Market Review - 29/05/2009 21:04 All times in GMT   Dollar slips broadly on easing global recession

Dollar tumbled against a basket of currencies as investors became more optimistic that recent government stimulus packages will pull the global economy out of the recession. In addition, more upbeat views showed that the worst of the global recession may have passed which sent investors in search for assets with higher yield and dampened dollar’s safe-haven demand. The ICE dollar futures fell to a year low of 79.18 in late New York afternoon.  
  
The British pound posted its biggest monthly gain against the dollar in 24 years and it touched the highest level in 2009 versus the greenback. Cable’s strong rise from 1.5918 started after the release of much better-than-expected U.K. house price index which jumped from –0.3% in April to 1.2% in May. The pound retreated briefly but sharply to 1.6053 in New York morning partly due to cross selling versus euro, however, price then found renewed buying on dips, sending it to this year high at 1.6200 after U.S. GDP came in at –5.7% compared to –6.1% from the previous quarter and the better-than-expected University of Michigan survey (68.7 vs forecast of 67.9) as the data suggested recession was moderating.   
  
Euro also hit a 2009 high of 1.4168 against the greenback after the U.S. data. Furthermore, the rise in global stock markets with some equities markets posting their highest levels in 2009 also reduced safe-haven demand for the dollar.   
  
Surge in commodity prices (oil prices rose to a 6-month high, above $66/barrel and gold price rallied to 3-month high, above $980/oz) and the weak U.S. dollar pushed the 3 major commodity currencies, Aussie dollar, New Zealand dollar and Canadian dollar to multi-month highs against the greenback, aud/usd jumped to 0.8015, nzd/usd rallied to 0.6420 while usd/cad hit 1.0891.   
  
Next Monday will be a holiday in New Zealand and Switzerland.

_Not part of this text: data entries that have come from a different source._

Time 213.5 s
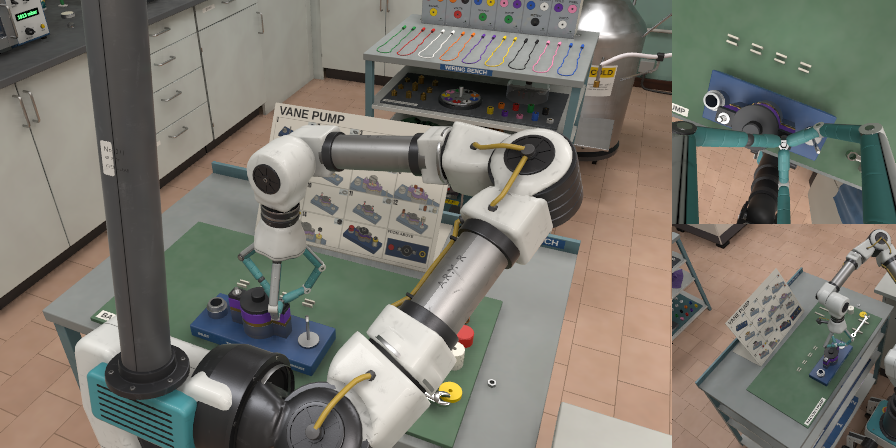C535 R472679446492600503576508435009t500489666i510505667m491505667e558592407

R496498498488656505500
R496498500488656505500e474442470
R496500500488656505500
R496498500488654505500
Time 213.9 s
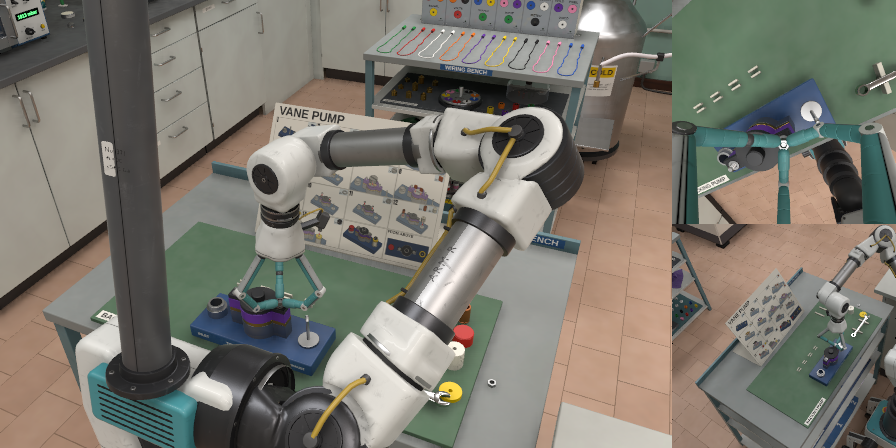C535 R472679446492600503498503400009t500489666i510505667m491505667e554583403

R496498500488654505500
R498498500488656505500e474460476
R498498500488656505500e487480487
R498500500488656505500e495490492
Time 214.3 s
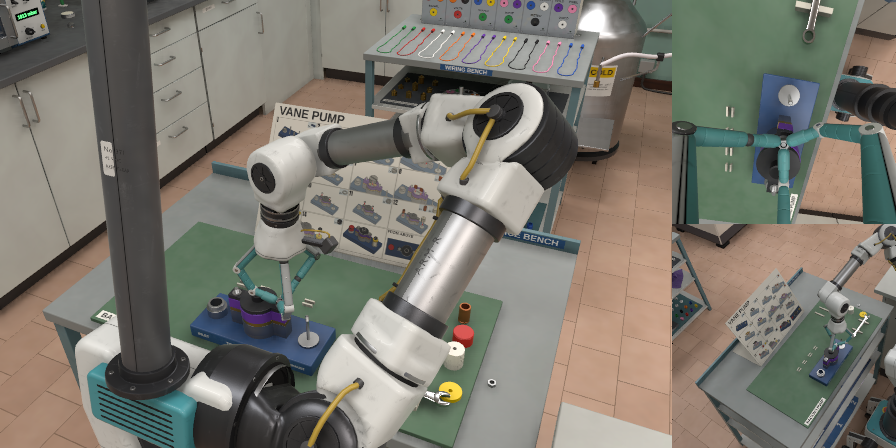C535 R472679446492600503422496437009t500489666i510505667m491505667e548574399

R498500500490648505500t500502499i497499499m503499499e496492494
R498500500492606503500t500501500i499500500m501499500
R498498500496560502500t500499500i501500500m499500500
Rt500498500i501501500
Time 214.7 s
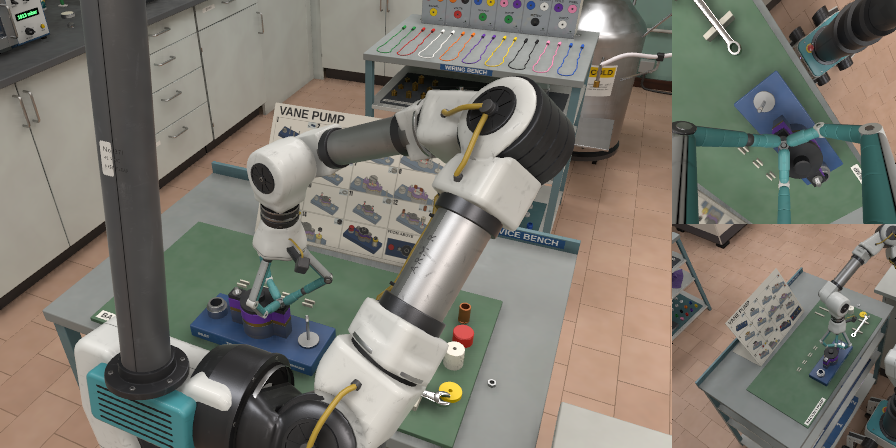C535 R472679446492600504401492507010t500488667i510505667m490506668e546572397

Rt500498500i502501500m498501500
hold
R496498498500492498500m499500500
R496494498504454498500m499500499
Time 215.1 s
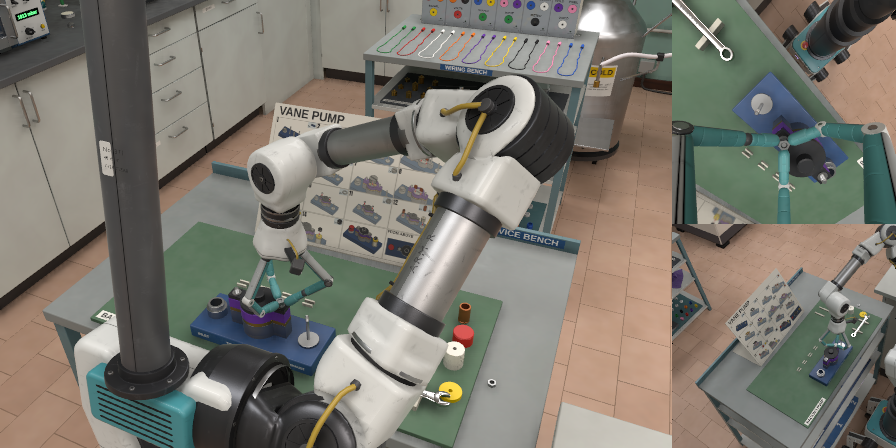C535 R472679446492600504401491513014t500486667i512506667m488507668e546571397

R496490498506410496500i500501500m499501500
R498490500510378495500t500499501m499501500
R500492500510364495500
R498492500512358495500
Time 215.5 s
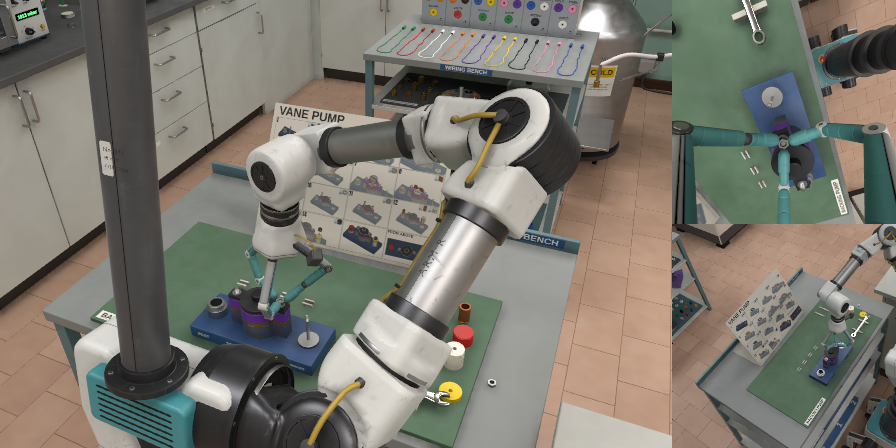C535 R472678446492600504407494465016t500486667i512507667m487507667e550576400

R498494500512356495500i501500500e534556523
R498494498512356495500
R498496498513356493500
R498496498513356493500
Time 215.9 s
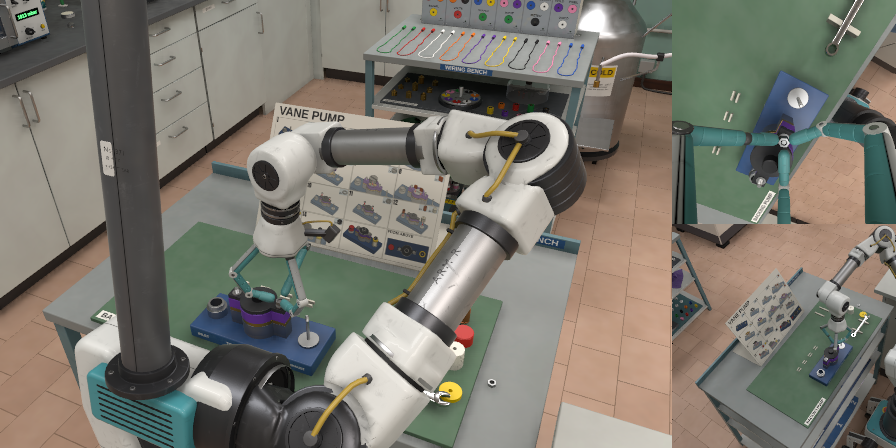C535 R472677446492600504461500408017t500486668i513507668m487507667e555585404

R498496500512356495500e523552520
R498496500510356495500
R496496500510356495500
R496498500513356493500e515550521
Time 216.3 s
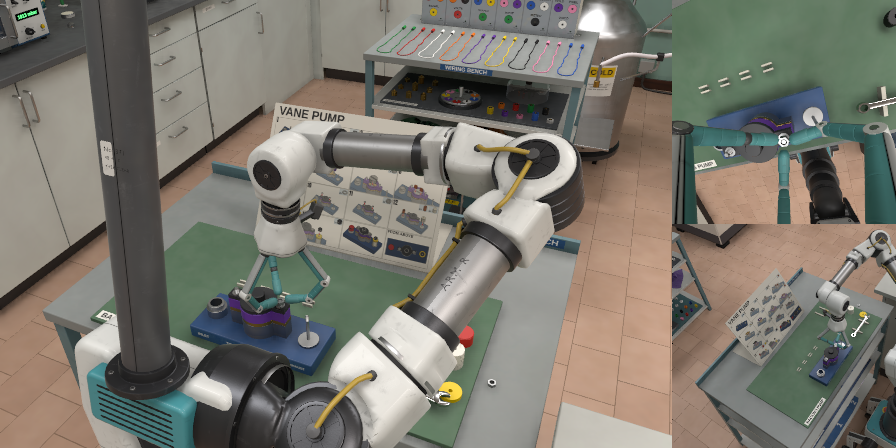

Data to be released in the coming week include Australia retail sales, German, Eurozone and U.K. manufacturing PMI, U.K. Halifax house price, U.S. PCE and core PCE, personal income and spending, ISM manufacturing, construction spending, Canada GDP and PPI on Monday, Australia current account, Switzerland GDP, U.K. construction PMI, Euro zone unemployment, U.S. pending home sales data on Tuesday, Australia GDP, German, Euro zone and U.K. service PMI, Euro zone GDP and PPI, U.S. ADP employment data, durable goods orders, factory orders, ISM non-manufacturing and Fed’s Bernanke will testify on Wednesday, Japan business capex, Australia trade balance, Eurozone retail sales, BoE rate decision, ECB rate decision, U.S. jobless claims, BoC rate decision and Ivey PMI on Thursday, Switzerland CPI, U.K. PPI, Canada unemployment rate, U.S. unemployment rate and non-farm payrolls on Friday.